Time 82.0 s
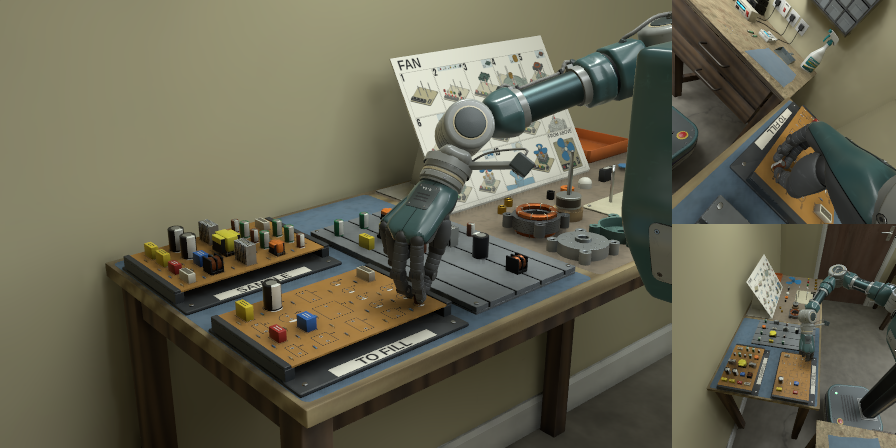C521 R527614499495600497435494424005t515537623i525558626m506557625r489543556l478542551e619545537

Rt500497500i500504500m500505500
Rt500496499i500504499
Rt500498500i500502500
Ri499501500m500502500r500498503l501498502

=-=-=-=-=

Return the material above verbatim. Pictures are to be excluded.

Time 82.0 s
C521 R527614499495600497435494424005t515537623i525558626m506557625r489543556l478542551e619545537

Rt500497500i500504500m500505500
Rt500496499i500504499
Rt500498500i500502500
Ri499501500m500502500r500498503l501498502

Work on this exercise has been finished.